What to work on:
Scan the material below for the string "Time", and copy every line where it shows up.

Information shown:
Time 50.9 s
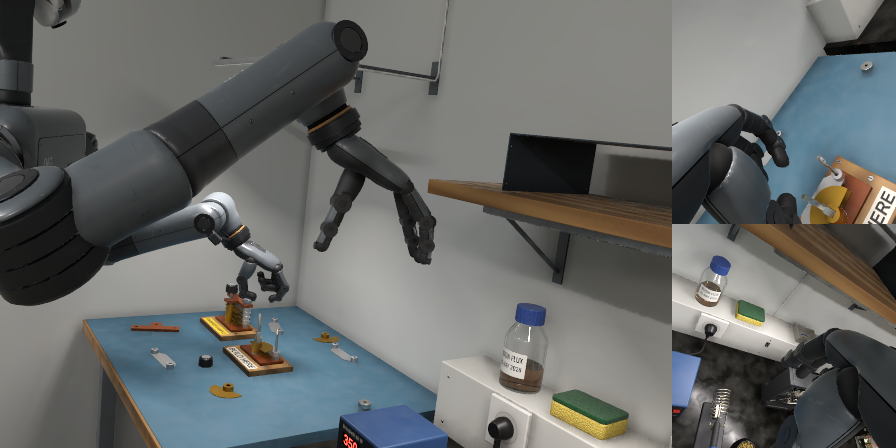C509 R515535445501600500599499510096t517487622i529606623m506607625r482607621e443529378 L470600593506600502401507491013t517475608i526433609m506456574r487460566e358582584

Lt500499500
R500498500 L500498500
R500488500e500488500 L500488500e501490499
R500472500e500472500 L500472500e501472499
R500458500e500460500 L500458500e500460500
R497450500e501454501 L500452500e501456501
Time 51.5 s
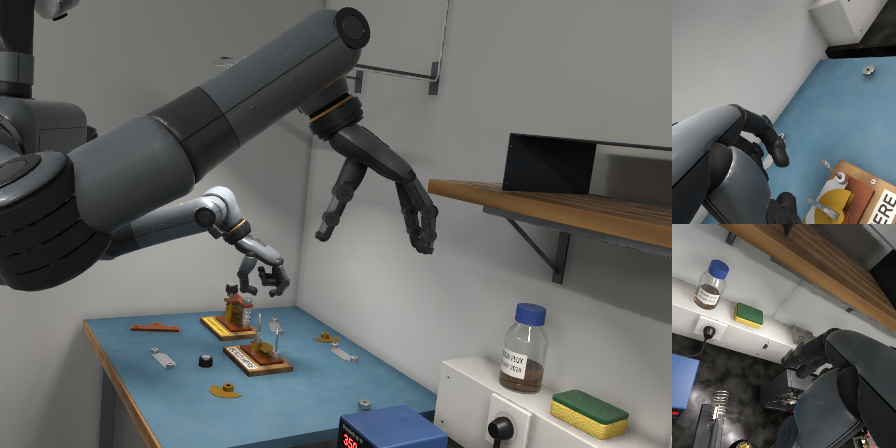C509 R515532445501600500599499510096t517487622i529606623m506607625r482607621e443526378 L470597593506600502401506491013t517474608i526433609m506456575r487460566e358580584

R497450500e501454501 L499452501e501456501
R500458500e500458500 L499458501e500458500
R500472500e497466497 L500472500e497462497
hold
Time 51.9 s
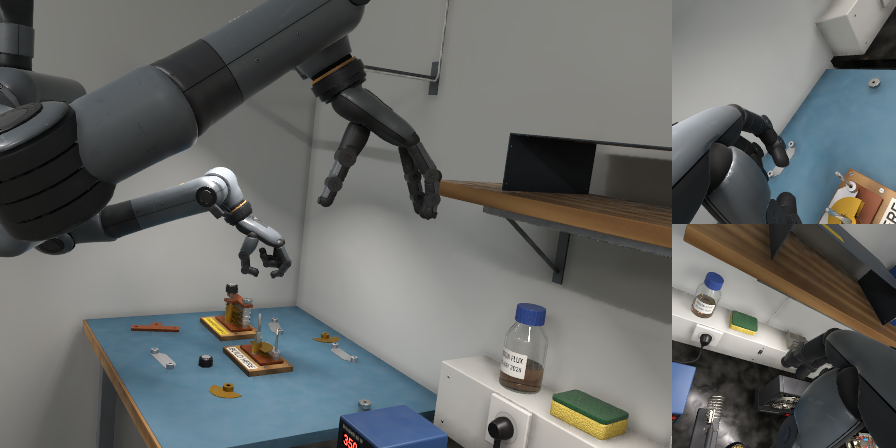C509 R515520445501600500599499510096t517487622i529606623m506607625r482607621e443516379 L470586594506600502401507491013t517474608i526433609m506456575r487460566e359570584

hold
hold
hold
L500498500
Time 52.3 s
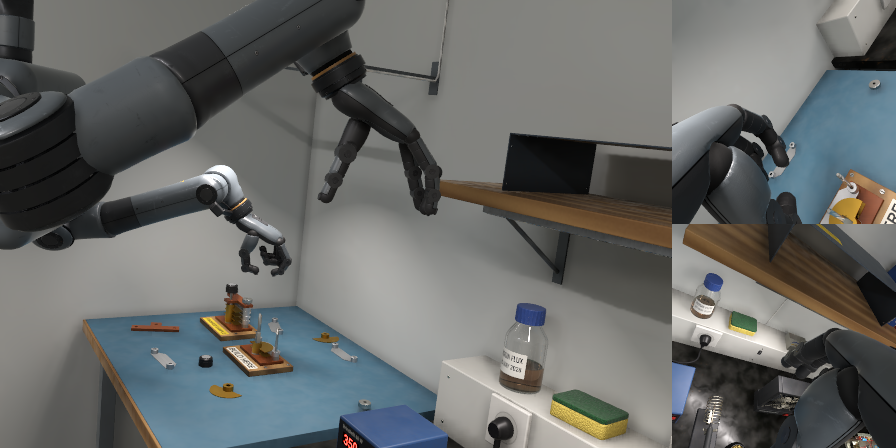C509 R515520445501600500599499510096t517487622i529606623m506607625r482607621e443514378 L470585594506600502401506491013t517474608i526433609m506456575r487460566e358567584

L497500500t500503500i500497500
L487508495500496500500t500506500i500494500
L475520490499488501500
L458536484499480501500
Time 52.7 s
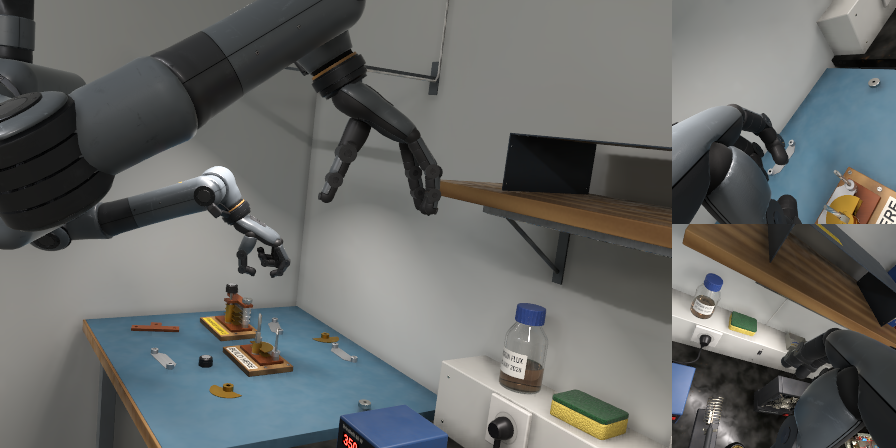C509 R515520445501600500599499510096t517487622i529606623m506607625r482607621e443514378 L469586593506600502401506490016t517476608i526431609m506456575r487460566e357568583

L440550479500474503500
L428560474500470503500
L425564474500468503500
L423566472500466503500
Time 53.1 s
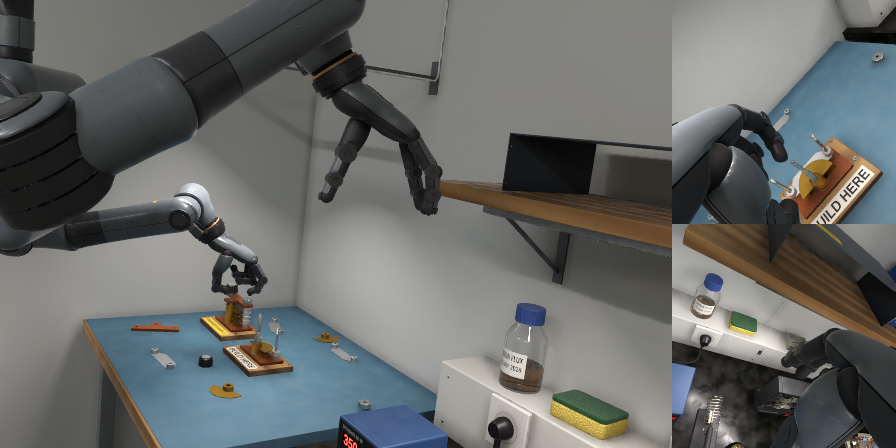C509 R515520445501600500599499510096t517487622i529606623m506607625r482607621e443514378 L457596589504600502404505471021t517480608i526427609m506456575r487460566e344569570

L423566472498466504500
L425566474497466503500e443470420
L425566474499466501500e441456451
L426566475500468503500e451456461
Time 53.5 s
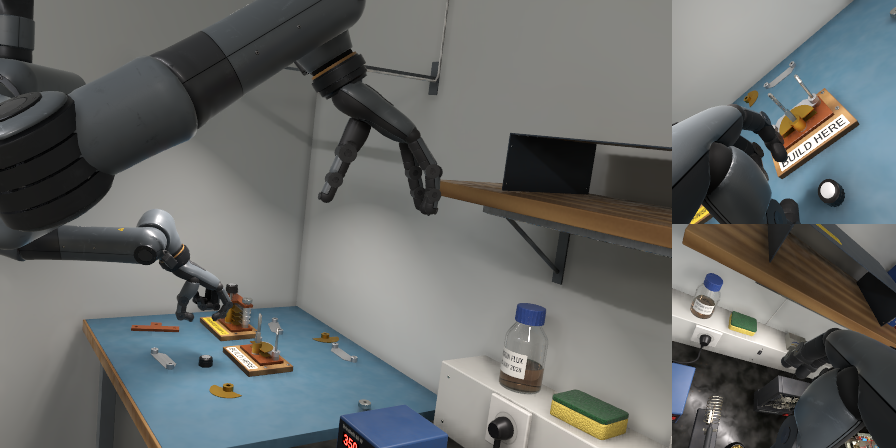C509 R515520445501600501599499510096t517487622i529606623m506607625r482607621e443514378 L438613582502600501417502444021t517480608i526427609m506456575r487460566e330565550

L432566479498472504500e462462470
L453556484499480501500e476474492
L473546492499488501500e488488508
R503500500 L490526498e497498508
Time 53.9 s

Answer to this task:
Time 50.9 s
Time 51.5 s
Time 51.9 s
Time 52.3 s
Time 52.7 s
Time 53.1 s
Time 53.5 s
Time 53.9 s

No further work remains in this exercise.